How to manipulate NULL elements in a nested list?

Question

I have a nested list containing NULL elements, and I'd like to replace those with something else. For example:

l <- list(
  NULL,
  1,
  list(
    2,
    NULL,
    list(
      3,
      NULL
    )
  )
)

I want to replace the NULL elements with NA. The natural way to do this is to recursively loop over the list using rapply. I tried:

rapply(l, function(x) NA, classes = "NULL", how = "replace")
rapply(l, function(x) if(is.null(x)) NA else x, how = "replace")

Unfortunately, neither of these methods work, since rapply apparently ignores NULL elements.

How can I manipulate the NULL elements in a nested list?

I finally gave up on rapply and use [something which I can predict how it will work](https://github.com/raredd/rawr/blob/master/R/utils.R#L1372-L1381) so `rapply2(l, function(x) if (is.null(x)) NA else x)` would work — rawr, Aug 15 '16 at 06:22
Here is an interesting [post](http://stackoverflow.com/questions/7170264/why-do-rapply-and-lapply-handle-null-differently) that talks about this some but doesn't quite answer your question of how to get around the issue. — steveb, Aug 15 '16 at 06:25
at steveb; it is on point. I'm sorry @Owen doesn't seem to be spending much time here anymore. His posts were always very insightful. — IRTFM, Aug 15 '16 at 06:29
Basically everyone thought to do the same thing and rewrite their own recursive lapply. A little overburdensome IMHO; perhaps this should exist in base R. — shayaa, Aug 15 '16 at 06:50
@rawr I wonder if you have changed the behavior of `rapply2()` since you wrote this comment. — jazzurro, Sep 02 '19 at 13:06
@jazzurro yes, it appears I have, nice catch. In the current version if you remove the `if (is.null(l[[ii]])) next` line it should work. the original is [here](https://github.com/raredd/rawr/commit/b077d91fa107cb9ce651c0fca296dff8447608dc#diff-cbb7235afee10c3646161358a7655b0a) which doesn't include that line. I should add a logical to skip null elements or not — rawr, Sep 10 '19 at 02:52
@rawr Thanks for that.

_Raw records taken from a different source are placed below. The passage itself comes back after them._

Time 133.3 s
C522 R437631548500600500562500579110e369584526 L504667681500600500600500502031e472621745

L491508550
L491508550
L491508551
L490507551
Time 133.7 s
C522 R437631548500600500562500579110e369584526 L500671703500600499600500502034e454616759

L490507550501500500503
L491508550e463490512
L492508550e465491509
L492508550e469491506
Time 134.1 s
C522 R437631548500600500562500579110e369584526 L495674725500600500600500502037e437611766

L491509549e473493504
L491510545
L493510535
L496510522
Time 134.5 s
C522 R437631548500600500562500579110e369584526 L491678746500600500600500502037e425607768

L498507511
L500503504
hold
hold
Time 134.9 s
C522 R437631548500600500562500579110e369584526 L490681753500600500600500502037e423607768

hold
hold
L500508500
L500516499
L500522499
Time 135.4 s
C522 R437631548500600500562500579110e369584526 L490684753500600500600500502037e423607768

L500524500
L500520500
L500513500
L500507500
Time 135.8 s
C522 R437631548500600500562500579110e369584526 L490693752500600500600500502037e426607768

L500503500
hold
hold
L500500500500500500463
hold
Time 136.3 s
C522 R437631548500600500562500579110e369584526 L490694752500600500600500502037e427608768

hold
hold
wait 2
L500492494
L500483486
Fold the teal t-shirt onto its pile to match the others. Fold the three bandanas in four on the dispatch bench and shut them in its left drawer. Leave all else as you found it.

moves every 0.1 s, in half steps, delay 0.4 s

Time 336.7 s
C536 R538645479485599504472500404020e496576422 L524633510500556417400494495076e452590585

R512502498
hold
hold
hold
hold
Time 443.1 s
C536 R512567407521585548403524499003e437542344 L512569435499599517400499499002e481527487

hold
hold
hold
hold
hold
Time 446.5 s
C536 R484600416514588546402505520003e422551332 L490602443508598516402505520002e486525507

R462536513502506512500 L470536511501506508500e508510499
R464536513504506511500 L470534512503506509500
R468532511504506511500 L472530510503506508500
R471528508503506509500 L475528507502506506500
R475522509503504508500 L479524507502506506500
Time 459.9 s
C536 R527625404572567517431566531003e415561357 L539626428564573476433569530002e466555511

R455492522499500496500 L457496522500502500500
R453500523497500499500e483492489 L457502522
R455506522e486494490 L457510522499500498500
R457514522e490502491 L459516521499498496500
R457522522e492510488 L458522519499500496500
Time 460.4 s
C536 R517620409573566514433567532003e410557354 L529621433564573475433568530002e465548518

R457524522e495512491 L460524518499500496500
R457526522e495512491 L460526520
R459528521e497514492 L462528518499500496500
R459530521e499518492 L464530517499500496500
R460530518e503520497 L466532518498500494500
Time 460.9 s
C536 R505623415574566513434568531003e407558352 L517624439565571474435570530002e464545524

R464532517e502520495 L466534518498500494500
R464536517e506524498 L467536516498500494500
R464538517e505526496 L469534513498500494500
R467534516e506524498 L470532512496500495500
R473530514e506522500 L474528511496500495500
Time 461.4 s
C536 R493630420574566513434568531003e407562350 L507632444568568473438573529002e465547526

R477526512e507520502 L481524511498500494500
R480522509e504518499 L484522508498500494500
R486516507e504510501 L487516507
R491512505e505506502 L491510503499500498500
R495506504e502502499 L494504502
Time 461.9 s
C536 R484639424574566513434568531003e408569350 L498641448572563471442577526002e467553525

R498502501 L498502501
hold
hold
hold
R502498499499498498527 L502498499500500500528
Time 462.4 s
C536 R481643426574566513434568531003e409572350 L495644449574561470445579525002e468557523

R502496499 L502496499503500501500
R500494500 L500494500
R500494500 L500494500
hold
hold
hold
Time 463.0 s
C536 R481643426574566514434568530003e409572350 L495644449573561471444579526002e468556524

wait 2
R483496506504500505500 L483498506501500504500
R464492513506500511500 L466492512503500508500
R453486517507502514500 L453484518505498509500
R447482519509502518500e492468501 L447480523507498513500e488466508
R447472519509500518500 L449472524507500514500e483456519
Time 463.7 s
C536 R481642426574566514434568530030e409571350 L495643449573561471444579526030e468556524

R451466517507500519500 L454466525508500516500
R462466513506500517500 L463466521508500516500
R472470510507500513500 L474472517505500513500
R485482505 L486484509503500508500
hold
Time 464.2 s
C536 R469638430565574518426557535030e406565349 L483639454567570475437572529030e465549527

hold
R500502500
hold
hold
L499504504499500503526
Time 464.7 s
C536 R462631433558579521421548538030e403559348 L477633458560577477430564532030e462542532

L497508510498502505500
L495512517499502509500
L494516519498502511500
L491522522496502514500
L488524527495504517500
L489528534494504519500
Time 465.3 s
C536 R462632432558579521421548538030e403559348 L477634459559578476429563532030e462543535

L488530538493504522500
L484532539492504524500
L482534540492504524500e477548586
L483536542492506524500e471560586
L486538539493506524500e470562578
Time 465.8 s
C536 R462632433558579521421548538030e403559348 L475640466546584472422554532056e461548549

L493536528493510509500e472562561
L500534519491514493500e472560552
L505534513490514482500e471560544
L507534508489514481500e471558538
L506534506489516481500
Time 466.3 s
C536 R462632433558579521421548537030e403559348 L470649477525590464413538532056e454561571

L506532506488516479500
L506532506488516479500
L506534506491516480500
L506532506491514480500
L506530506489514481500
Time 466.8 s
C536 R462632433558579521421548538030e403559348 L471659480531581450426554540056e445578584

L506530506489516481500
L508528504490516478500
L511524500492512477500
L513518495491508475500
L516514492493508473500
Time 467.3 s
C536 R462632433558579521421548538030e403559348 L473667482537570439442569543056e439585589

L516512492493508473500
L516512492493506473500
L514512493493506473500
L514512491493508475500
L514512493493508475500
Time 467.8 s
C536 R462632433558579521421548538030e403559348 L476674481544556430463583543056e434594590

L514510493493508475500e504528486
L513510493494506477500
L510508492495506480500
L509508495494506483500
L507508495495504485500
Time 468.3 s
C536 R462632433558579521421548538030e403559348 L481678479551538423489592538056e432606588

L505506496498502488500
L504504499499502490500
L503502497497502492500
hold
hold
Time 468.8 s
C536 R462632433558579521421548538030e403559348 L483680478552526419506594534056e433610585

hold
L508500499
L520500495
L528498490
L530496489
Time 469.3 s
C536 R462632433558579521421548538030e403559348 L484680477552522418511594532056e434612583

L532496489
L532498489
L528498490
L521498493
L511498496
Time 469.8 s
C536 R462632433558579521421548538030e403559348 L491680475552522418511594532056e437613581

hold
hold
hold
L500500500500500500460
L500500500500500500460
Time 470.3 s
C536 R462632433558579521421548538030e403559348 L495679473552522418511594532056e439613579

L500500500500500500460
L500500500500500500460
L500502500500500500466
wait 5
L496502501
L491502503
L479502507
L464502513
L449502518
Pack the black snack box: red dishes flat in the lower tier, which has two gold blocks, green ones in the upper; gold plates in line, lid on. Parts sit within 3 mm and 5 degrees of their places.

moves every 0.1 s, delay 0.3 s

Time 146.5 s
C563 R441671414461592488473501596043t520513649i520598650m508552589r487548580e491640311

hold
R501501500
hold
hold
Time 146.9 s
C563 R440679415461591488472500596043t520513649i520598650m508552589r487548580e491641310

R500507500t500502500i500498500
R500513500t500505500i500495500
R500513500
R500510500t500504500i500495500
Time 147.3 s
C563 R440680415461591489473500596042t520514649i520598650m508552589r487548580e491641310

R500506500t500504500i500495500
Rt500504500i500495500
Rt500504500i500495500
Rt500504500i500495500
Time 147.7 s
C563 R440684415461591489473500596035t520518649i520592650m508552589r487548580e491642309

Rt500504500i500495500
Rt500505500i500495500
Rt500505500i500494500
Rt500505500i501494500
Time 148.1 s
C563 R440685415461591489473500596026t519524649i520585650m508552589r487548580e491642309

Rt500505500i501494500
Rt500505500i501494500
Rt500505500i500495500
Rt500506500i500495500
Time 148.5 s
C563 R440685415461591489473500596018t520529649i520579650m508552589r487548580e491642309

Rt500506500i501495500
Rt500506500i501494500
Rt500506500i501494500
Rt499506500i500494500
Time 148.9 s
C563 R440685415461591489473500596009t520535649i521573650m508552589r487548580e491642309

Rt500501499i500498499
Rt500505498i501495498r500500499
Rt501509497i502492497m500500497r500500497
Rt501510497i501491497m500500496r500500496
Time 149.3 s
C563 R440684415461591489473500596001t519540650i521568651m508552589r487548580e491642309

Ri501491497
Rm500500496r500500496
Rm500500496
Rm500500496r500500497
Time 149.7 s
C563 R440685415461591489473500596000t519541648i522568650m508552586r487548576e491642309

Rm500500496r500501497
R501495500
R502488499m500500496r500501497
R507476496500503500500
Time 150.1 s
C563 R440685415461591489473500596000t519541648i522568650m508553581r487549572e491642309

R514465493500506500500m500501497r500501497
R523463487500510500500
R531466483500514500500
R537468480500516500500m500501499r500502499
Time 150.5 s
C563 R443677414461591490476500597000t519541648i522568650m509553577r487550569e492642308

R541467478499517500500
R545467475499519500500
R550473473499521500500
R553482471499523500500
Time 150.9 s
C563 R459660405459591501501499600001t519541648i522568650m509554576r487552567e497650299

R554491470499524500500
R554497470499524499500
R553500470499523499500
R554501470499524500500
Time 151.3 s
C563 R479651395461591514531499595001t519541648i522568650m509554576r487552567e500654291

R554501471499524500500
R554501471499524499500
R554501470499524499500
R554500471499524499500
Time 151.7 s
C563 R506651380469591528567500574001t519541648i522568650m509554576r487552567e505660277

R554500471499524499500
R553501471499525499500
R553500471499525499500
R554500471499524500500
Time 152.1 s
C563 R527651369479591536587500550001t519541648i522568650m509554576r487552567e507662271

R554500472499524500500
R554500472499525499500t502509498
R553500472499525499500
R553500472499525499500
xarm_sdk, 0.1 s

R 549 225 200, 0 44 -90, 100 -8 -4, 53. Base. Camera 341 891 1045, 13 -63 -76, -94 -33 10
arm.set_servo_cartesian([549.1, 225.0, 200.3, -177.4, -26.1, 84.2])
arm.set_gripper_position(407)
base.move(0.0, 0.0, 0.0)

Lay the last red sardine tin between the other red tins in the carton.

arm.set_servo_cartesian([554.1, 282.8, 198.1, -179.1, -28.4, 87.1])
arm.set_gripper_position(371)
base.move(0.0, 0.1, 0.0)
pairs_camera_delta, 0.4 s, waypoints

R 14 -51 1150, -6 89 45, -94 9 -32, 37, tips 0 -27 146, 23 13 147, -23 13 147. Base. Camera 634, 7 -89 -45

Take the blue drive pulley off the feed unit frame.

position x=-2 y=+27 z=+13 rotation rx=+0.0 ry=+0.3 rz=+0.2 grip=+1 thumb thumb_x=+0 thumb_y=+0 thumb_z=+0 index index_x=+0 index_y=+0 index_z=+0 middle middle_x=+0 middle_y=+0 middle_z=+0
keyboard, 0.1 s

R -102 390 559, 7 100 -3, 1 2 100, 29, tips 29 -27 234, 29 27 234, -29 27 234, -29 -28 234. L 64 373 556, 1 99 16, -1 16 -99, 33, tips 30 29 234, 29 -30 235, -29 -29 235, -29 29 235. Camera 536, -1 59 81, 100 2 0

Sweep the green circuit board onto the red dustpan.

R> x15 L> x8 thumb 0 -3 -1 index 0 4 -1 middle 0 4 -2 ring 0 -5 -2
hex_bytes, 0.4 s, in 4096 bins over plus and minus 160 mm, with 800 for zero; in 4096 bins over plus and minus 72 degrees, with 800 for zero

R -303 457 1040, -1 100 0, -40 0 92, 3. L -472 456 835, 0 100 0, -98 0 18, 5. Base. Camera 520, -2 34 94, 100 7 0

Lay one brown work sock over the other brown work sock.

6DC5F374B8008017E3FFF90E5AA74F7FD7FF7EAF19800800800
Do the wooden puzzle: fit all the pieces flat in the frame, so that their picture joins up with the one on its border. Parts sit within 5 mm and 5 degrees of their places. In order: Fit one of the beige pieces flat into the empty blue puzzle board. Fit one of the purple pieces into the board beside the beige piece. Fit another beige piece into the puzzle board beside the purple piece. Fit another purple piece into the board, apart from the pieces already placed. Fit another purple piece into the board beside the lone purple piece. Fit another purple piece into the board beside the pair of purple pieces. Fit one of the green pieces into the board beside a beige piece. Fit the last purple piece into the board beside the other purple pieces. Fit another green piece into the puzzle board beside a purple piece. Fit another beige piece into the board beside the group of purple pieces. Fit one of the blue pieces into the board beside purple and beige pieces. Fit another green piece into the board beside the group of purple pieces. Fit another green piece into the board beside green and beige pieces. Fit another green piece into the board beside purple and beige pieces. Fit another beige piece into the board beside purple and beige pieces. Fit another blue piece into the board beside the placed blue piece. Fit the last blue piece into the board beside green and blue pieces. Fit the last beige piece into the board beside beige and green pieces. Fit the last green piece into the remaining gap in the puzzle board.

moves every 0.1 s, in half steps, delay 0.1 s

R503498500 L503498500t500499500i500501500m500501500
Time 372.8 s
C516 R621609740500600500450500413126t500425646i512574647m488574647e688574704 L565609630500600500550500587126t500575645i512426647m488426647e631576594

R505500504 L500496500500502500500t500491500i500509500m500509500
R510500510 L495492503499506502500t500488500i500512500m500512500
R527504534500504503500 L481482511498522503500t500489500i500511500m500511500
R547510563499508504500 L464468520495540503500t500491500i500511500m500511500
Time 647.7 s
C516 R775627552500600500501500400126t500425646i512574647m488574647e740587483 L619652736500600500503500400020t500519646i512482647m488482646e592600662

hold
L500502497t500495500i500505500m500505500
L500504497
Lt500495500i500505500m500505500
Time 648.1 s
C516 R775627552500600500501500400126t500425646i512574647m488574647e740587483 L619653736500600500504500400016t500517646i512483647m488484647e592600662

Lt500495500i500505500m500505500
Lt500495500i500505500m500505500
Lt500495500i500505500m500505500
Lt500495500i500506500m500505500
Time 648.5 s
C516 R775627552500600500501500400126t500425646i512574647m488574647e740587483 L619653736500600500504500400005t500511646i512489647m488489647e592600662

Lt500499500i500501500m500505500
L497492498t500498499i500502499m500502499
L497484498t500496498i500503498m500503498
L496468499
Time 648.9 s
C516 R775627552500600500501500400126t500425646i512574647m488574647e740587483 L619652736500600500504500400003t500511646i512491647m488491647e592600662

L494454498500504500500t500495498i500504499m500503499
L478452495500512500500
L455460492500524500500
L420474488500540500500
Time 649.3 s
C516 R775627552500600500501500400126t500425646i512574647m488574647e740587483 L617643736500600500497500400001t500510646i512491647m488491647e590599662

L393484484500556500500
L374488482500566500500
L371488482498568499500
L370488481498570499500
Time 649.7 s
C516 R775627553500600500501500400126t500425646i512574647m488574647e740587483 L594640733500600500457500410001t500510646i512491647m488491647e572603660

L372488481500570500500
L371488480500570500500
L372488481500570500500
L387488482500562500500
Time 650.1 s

I look forward to using an updated version soon! — jazzurro, Sep 10 '19 at 03:09

Richie Cotton · Accepted Answer · 2016-08-15T06:37:17.150

I'm going to go with "use a version of rapply doesn't doesn't have weird behaviour with NULL". This is the simplest implementation I can think of:

simple_rapply <- function(x, fn)
{
  if(is.list(x))
  {
    lapply(x, simple_rapply, fn)
  } else
  {
    fn(x)
  }
}

(rawr::rapply2, as mentioned in the comments by @rawr is a more sophisticated attempt.)

Now I can do the replacement using

simple_rapply(l, function(x) if(is.null(x)) NA else x)

score 11 · Answer 2 · answered Aug 15 '16 at 06:46

This is what William Dunlap suggested in 2010 when this question was asked on Rhelp:

replaceInList <- function (x, FUN, ...) 
  {
      if (is.list(x)) {
          for (i in seq_along(x)) {
              x[i] <- list(replaceInList(x[[i]], FUN, ...))
          }
          x
      }
      else FUN(x, ...)
  }
 replaceInList(l, function(x)if(is.null(x))NA else x)

Jonathan Carroll · Answer 3 · 2016-08-15T06:37:49.397

6

This is a hack, but as far as hacks go, I think I'm somewhat happy with it.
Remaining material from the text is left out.